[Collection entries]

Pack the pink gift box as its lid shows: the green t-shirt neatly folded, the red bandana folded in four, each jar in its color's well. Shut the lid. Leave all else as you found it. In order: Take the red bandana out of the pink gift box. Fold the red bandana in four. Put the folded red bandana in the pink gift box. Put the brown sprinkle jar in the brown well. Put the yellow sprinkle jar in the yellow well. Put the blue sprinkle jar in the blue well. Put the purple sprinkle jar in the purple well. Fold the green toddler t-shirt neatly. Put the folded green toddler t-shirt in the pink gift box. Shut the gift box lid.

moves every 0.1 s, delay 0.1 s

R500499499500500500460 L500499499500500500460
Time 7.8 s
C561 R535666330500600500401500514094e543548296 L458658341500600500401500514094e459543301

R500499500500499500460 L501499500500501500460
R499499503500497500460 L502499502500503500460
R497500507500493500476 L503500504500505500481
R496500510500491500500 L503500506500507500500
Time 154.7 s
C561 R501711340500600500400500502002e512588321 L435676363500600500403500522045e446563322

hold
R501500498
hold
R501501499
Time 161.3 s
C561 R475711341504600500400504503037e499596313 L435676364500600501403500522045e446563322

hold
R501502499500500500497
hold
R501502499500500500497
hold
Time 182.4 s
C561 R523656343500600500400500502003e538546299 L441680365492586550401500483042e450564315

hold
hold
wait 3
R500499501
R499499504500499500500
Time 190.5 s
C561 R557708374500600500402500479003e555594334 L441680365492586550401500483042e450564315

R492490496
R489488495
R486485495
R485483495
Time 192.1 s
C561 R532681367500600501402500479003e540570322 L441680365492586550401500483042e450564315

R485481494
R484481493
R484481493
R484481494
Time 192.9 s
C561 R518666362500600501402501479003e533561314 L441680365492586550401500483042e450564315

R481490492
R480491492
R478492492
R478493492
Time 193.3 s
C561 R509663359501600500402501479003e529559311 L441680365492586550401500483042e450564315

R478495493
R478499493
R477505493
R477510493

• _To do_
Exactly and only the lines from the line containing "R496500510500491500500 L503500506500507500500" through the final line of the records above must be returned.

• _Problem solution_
R496500510500491500500 L503500506500507500500
Time 154.7 s
C561 R501711340500600500400500502002e512588321 L435676363500600500403500522045e446563322

hold
R501500498
hold
R501501499
Time 161.3 s
C561 R475711341504600500400504503037e499596313 L435676364500600501403500522045e446563322

hold
R501502499500500500497
hold
R501502499500500500497
hold
Time 182.4 s
C561 R523656343500600500400500502003e538546299 L441680365492586550401500483042e450564315

hold
hold
wait 3
R500499501
R499499504500499500500
Time 190.5 s
C561 R557708374500600500402500479003e555594334 L441680365492586550401500483042e450564315

R492490496
R489488495
R486485495
R485483495
Time 192.1 s
C561 R532681367500600501402500479003e540570322 L441680365492586550401500483042e450564315

R485481494
R484481493
R484481493
R484481494
Time 192.9 s
C561 R518666362500600501402501479003e533561314 L441680365492586550401500483042e450564315

R481490492
R480491492
R478492492
R478493492
Time 193.3 s
C561 R509663359501600500402501479003e529559311 L441680365492586550401500483042e450564315

R478495493
R478499493
R477505493
R477510493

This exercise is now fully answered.